First, I almost died giving birth to Gabrielle in December.  In fact, technically I died twice.  That sort of experience changes a person.

Secondly, I am in the process of being diagnosed with a "progressive" disease.  It's a disease people die from, but they usually suffer a lot first.  Over a long period of time.  Yeah, I'm not super excited.  What I am, though, is ready to enjoy life while I can.  I'm ready to make up for the lost time I missed due to bad attitude and traumas.

I've found through Facebook that many, many people in my graduating class are kind, funny, caring people.  I was foolish to think otherwise.  And once you've become friends through Facebook, it seems stupid not to carpe the freaking diem when an opportunity like a twenty-year reunion comes up.

Finally, I am out of work until the next school year.  In addition to being destitute and stressing about mortgage payments and doctor co-pays, I am starting to become bored.  This reunion has given me something to focus my energies on during Gabrielle's naps and my puppy Howard's walks.

It has been fantastic therapy.

I believe in the power of positive thinking, although I didn't always.  I am excited about this reunion and hope that everybody goes.  It would mean a lot to me personally, and I think the friendships I have seen develop on Facebook speak to how wonderful it would be to get together.

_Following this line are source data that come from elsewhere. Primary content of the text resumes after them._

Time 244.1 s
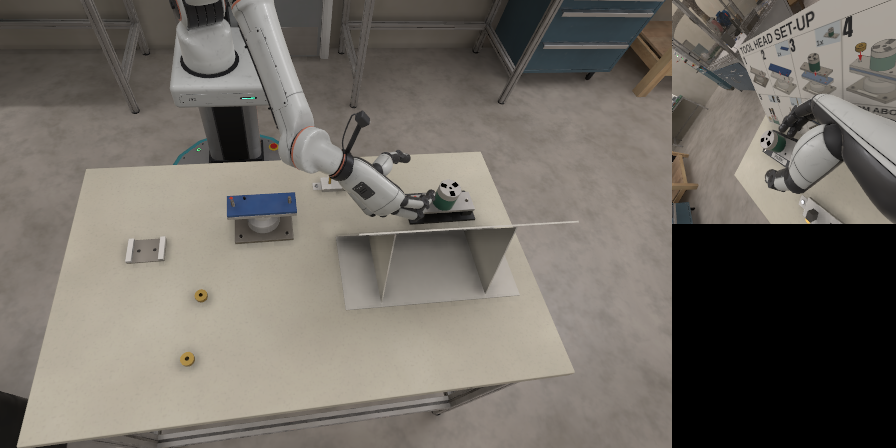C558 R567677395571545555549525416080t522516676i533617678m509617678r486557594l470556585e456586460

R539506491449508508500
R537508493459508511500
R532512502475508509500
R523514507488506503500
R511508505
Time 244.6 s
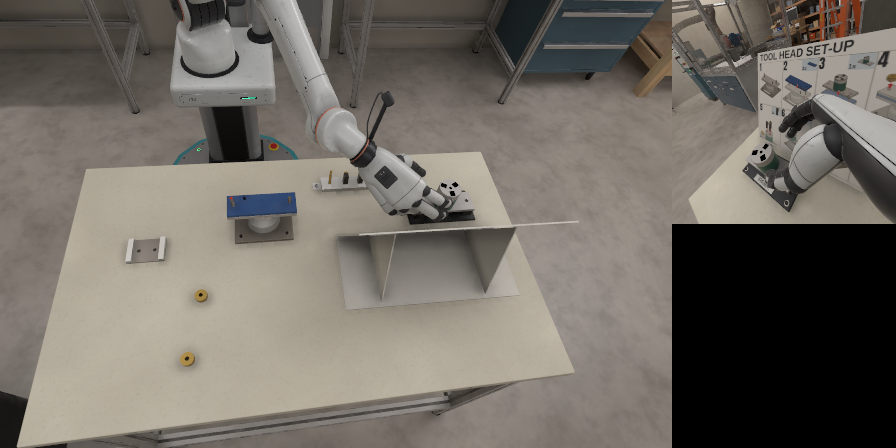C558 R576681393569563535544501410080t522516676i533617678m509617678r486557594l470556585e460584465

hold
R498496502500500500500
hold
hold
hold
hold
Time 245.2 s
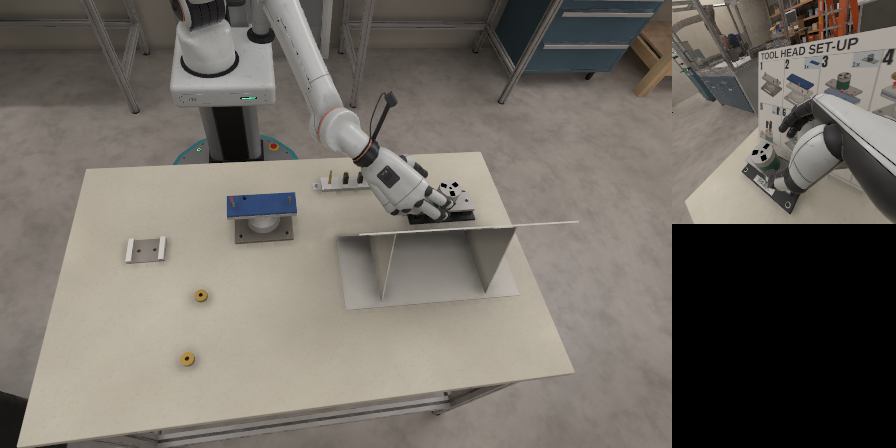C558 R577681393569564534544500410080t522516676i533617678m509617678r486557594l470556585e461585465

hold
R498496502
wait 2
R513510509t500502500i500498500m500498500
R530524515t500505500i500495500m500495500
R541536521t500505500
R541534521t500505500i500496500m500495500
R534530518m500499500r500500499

Each day is a gift, after all.

I am not writing this for pity, by the way.  I have three wonderful children that I will brag lots about at the reunion, a kind and loving husband, a puppy that keeps me busy, a career that I love, a mother/siblings/nephews that I see all the time, and an appreciation for the small things in life that I never before possessed.

Also, I write a lot.  Being a writer has always been my dream, and this blog goes back to 2009 (and I've gotten to write for some other people and places as well, which is a treat).

I just wanted everyone to know why I, who was never exactly "involved", am spearheading this reunion (with lots of help!), and why I very much want everyone to try to come.  If you were on the fence about going and this played a role in swaying you, it was certainly worth writing.

For those of you not in my graduating class ("the intended 'audience' of this piece," says the English teacher in my head), what are your thoughts on reunions?  Good, bad, or ugly?  Necessary evil?  Why do some people choose to go, and some people choose to "sit it out"? 

Friday, May 1, 2009

Amazing People in Random Locations

I am very blessed to have some remarkable people in my life. My family comes first, of course, then my friends. I have mentioned on several occasions now the great fortune I've had of getting to know some truly amazing people through this blog and others that I follow.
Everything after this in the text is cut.